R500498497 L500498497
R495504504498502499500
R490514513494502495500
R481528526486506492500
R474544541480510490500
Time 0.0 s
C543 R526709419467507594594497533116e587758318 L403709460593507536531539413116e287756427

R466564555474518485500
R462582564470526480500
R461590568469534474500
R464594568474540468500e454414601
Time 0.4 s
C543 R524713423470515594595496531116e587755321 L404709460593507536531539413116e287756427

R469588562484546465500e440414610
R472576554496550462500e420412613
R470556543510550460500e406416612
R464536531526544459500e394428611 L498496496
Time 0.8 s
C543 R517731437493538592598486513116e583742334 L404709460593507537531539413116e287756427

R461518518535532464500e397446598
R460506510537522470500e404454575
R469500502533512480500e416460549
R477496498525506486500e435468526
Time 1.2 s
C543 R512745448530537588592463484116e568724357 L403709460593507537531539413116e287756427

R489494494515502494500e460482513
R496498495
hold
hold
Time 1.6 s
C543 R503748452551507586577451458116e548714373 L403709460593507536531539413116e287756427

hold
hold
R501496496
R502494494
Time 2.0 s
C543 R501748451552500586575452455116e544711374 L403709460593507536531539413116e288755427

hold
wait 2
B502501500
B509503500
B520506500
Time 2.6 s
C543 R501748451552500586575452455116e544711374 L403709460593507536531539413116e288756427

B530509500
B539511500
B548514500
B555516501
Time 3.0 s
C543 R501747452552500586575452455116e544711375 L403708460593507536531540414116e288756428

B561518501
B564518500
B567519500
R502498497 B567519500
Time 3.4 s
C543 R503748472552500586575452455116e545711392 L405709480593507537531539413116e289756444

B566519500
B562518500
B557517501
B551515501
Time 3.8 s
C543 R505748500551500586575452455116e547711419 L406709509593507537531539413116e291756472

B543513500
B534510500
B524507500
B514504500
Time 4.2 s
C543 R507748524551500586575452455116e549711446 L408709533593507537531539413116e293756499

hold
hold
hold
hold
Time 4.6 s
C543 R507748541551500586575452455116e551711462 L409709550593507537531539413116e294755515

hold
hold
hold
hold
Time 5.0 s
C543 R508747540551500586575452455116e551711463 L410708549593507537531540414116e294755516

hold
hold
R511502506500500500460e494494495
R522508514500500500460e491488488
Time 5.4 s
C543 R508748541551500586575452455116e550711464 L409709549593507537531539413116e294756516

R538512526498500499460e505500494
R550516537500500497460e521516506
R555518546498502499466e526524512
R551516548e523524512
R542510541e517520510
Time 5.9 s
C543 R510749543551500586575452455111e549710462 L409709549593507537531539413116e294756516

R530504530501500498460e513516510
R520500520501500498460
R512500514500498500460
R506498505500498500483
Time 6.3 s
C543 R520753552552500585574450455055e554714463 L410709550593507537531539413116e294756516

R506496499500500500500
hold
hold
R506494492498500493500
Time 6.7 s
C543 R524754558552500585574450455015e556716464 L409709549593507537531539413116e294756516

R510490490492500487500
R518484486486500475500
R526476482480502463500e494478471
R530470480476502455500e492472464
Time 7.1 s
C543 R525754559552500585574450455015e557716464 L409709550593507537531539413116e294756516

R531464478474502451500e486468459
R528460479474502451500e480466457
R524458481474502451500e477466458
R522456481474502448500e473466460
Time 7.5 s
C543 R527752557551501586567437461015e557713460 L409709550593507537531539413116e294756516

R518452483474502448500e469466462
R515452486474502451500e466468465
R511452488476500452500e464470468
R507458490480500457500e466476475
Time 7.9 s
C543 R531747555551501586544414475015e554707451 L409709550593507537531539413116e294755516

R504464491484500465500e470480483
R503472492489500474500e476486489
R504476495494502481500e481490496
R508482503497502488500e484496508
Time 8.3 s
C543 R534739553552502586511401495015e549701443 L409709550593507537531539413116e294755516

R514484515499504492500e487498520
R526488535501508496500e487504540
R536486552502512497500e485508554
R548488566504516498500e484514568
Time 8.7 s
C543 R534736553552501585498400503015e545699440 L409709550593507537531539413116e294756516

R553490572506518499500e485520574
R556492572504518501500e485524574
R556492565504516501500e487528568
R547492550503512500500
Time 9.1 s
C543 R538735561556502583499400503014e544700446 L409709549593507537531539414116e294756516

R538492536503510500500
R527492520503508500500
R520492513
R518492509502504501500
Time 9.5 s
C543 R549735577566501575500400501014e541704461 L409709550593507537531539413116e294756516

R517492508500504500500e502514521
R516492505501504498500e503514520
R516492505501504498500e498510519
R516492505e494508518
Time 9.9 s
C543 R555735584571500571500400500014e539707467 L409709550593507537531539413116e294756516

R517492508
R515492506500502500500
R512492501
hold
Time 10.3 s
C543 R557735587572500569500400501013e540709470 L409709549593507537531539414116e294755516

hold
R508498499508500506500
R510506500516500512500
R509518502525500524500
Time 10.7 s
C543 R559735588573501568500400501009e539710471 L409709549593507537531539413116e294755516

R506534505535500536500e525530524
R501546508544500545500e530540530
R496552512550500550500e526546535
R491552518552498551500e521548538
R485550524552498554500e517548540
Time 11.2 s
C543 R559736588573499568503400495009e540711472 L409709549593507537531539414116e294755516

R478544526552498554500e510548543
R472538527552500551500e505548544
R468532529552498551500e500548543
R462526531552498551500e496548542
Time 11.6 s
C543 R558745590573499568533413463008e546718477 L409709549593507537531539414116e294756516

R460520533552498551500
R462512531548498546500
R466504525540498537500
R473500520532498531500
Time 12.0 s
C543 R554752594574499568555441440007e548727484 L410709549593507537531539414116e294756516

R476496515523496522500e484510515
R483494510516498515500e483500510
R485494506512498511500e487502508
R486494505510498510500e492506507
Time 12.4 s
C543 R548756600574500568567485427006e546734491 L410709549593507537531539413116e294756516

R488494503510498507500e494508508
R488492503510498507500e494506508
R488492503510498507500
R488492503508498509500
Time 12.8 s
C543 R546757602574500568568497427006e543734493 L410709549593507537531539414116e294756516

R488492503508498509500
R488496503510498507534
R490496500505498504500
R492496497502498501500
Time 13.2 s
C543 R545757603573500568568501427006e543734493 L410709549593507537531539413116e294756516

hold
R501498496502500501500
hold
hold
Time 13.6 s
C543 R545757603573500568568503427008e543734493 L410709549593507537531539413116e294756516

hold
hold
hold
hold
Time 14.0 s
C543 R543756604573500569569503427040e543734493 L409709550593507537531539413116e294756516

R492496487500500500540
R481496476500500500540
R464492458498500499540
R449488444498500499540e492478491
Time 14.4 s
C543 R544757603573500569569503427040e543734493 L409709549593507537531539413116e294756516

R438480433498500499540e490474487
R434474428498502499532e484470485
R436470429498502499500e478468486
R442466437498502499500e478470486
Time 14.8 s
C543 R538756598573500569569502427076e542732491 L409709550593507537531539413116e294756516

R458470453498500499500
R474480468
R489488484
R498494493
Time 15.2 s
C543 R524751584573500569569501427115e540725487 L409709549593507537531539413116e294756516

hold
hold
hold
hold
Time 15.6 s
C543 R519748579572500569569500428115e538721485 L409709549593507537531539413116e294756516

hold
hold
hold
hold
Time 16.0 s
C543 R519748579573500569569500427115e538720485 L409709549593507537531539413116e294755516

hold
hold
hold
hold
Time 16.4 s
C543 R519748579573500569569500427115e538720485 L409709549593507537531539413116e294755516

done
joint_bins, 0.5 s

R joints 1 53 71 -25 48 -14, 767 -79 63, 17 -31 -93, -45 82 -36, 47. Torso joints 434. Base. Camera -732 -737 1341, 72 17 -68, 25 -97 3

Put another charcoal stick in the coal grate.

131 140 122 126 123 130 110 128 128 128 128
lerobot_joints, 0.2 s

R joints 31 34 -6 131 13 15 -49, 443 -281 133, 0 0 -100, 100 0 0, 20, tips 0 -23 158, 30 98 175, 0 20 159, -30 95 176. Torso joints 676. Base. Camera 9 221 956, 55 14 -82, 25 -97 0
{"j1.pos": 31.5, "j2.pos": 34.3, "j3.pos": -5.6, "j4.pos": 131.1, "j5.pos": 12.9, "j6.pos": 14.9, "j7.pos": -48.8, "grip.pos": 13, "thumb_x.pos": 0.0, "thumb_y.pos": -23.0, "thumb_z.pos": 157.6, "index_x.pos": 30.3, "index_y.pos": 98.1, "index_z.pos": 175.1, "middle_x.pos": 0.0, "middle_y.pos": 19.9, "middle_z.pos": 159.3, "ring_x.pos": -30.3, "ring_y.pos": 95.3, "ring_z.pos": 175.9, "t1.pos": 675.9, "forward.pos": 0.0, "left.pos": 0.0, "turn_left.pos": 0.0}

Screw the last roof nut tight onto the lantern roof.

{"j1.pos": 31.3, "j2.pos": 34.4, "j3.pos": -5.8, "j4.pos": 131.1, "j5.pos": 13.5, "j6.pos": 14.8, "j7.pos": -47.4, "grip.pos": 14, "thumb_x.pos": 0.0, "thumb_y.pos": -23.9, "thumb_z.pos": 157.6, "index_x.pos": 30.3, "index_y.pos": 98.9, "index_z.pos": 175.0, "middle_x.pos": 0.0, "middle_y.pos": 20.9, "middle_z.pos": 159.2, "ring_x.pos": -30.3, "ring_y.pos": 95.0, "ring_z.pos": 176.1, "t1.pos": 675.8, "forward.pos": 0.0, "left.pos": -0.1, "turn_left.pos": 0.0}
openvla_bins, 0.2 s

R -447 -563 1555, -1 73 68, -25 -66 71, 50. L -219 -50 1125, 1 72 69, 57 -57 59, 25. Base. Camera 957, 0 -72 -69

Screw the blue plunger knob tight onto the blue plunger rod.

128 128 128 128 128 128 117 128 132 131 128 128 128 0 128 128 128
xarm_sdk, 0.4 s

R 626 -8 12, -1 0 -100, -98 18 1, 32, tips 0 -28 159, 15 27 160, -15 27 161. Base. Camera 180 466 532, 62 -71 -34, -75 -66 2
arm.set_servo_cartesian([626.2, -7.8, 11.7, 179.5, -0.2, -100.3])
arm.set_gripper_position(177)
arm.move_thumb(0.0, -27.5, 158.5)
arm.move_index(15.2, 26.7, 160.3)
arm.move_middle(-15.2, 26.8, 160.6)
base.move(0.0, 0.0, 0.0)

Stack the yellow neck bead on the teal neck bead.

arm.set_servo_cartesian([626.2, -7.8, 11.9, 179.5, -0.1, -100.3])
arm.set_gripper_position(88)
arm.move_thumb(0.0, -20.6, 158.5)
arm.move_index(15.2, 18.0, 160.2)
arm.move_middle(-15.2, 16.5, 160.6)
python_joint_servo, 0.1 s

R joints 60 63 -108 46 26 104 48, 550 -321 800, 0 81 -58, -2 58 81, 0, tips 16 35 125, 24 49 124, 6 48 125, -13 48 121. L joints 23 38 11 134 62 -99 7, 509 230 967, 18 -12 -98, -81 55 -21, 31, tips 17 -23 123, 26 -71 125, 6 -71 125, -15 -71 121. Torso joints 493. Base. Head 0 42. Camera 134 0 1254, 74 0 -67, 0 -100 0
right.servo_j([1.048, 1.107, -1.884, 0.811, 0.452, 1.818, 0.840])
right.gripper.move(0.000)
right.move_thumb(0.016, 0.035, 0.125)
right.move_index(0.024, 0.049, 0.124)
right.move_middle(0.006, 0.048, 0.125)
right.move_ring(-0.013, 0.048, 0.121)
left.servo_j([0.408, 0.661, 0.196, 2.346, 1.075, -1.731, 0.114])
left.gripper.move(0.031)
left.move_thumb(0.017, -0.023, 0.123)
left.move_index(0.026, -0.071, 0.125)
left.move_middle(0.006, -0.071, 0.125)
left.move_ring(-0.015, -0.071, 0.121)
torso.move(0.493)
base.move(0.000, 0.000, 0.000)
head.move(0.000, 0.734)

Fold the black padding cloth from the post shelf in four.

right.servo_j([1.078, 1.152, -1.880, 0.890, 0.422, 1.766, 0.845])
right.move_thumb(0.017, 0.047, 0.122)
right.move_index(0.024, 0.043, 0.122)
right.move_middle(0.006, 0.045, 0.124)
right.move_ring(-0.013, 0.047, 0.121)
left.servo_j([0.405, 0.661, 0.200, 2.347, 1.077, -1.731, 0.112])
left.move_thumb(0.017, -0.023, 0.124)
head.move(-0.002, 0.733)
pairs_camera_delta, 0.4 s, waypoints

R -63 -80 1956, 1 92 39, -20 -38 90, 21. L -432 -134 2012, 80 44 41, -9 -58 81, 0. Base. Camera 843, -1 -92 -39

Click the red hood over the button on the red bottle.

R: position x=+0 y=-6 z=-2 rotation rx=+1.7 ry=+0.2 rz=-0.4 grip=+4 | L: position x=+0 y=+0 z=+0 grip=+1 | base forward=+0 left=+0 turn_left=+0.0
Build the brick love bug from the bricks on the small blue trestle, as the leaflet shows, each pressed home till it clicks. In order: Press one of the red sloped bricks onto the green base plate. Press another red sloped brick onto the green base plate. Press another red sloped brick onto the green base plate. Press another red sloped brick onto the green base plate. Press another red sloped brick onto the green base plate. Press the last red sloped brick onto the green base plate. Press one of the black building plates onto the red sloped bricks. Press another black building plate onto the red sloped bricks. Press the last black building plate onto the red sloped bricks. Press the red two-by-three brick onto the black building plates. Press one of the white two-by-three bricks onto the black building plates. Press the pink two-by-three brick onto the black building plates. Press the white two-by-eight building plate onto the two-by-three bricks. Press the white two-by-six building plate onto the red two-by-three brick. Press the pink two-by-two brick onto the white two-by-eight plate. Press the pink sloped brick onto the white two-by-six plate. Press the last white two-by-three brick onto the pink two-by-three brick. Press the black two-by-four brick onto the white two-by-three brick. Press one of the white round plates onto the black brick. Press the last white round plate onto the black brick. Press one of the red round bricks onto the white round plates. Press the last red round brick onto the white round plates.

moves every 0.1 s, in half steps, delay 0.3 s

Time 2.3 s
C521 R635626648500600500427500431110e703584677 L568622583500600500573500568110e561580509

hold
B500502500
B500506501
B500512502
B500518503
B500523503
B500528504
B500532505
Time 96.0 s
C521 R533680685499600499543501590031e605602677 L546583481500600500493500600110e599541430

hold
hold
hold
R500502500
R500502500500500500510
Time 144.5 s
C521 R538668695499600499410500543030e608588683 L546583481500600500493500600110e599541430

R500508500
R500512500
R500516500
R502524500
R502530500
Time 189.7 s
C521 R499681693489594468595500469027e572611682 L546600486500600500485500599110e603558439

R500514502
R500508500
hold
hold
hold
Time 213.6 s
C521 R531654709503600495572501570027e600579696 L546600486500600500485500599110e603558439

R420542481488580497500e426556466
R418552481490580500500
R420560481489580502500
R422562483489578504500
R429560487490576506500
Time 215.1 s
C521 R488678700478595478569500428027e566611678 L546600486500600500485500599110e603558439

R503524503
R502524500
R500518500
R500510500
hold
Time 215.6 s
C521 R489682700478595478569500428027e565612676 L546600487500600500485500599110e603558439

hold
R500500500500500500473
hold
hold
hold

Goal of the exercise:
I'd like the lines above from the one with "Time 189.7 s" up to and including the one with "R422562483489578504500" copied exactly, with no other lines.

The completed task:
Time 189.7 s
C521 R499681693489594468595500469027e572611682 L546600486500600500485500599110e603558439

R500514502
R500508500
hold
hold
hold
Time 213.6 s
C521 R531654709503600495572501570027e600579696 L546600486500600500485500599110e603558439

R420542481488580497500e426556466
R418552481490580500500
R420560481489580502500
R422562483489578504500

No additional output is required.